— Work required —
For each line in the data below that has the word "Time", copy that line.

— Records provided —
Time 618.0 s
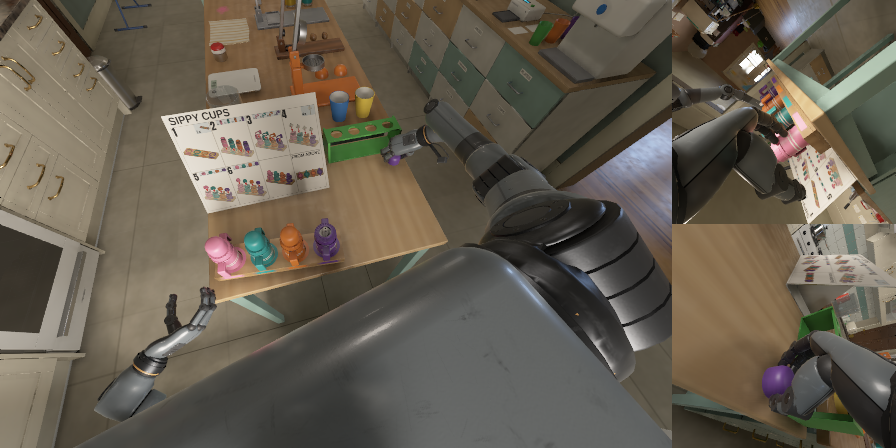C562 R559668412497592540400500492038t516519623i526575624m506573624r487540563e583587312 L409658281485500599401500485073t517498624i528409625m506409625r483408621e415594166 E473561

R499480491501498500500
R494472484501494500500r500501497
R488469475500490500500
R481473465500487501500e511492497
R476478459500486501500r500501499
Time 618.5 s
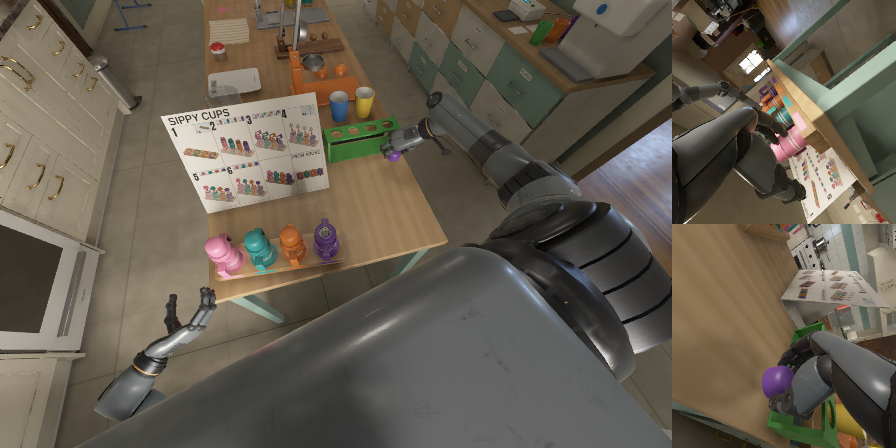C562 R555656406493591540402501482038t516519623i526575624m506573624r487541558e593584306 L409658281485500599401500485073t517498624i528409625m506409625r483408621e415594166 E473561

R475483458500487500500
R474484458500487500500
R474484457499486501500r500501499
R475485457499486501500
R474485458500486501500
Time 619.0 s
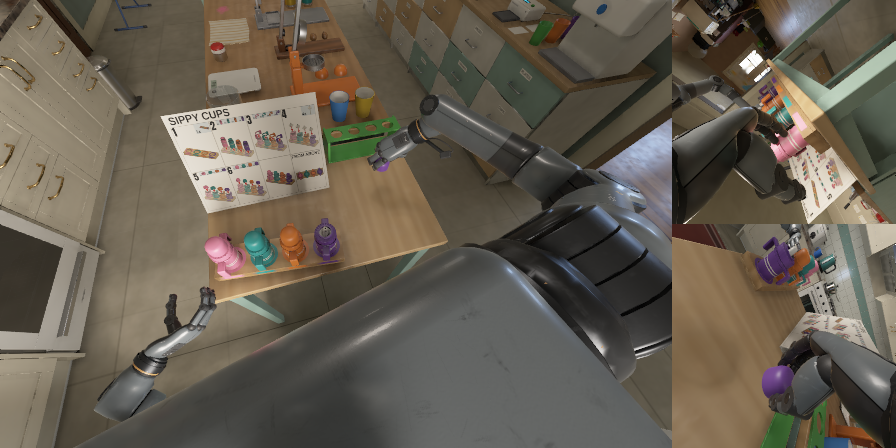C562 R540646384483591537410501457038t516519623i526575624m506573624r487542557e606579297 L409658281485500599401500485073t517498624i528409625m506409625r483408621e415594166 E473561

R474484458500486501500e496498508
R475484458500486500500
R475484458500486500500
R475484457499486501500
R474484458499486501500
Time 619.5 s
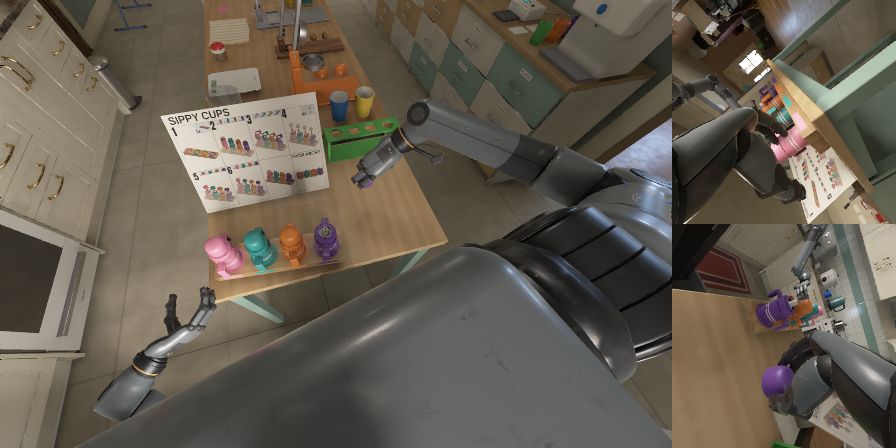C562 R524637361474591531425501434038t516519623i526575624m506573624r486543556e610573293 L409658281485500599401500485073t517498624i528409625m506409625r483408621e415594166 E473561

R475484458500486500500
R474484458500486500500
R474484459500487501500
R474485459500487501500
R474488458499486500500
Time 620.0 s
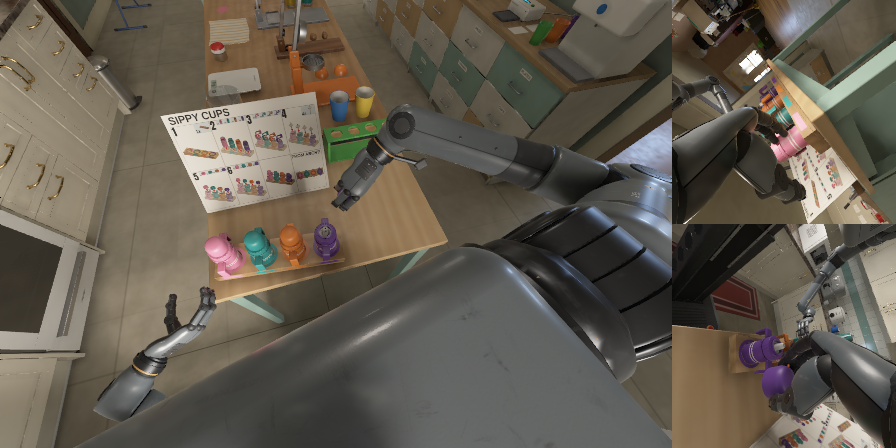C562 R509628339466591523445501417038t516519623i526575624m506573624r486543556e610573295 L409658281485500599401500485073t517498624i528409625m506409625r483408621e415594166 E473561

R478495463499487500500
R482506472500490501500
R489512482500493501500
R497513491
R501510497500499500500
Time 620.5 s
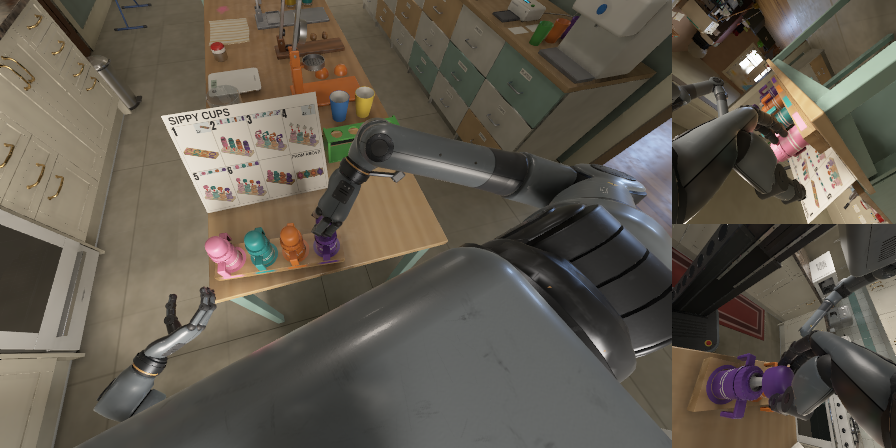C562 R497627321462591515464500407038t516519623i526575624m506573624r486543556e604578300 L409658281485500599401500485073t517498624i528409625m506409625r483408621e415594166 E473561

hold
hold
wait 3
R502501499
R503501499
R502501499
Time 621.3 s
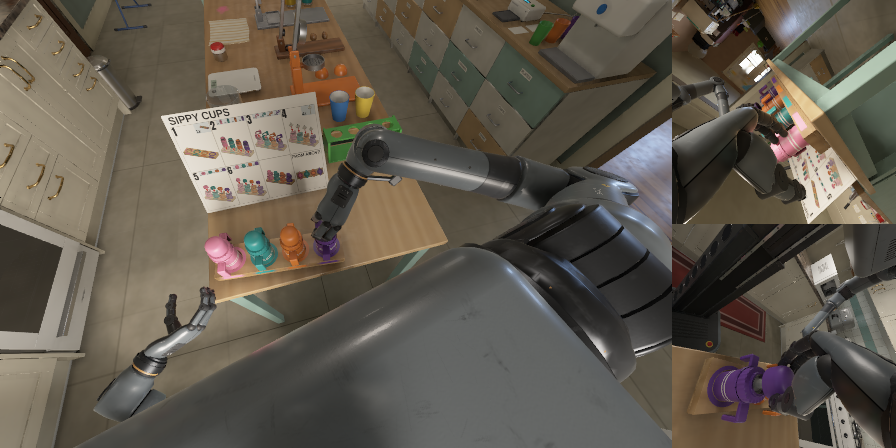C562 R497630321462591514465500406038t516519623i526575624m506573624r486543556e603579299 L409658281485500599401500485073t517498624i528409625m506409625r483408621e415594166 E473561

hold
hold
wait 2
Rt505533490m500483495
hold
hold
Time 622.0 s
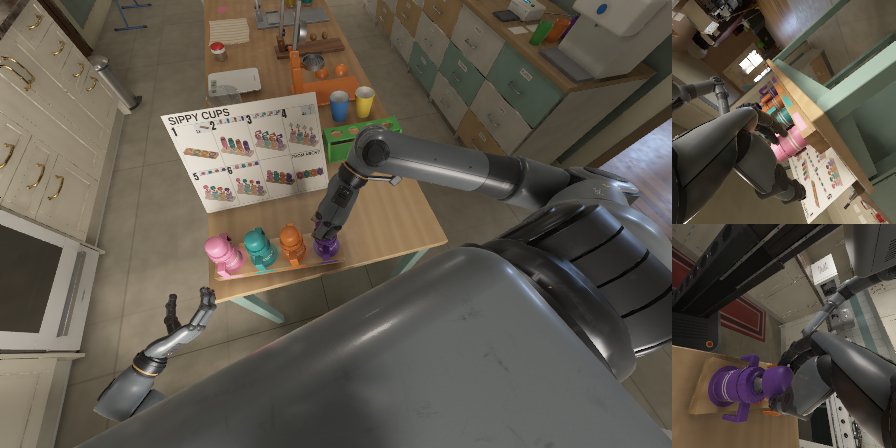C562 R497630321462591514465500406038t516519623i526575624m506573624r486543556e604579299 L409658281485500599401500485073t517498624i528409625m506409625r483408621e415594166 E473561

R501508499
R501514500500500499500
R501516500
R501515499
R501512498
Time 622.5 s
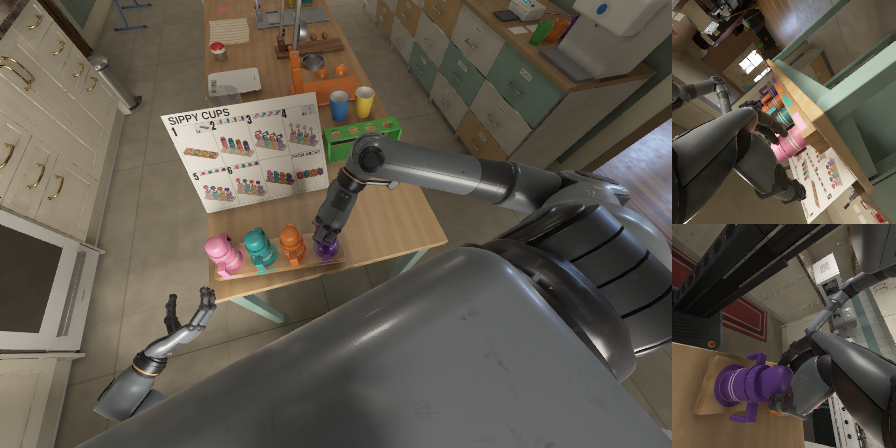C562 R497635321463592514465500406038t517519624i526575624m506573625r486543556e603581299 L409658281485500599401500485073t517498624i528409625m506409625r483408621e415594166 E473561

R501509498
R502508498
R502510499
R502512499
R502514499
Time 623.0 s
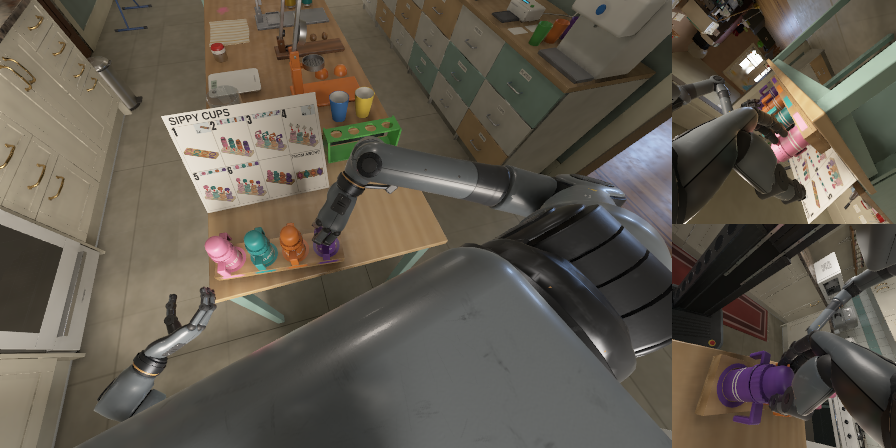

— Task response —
Time 618.0 s
Time 618.5 s
Time 619.0 s
Time 619.5 s
Time 620.0 s
Time 620.5 s
Time 621.3 s
Time 622.0 s
Time 622.5 s
Time 623.0 s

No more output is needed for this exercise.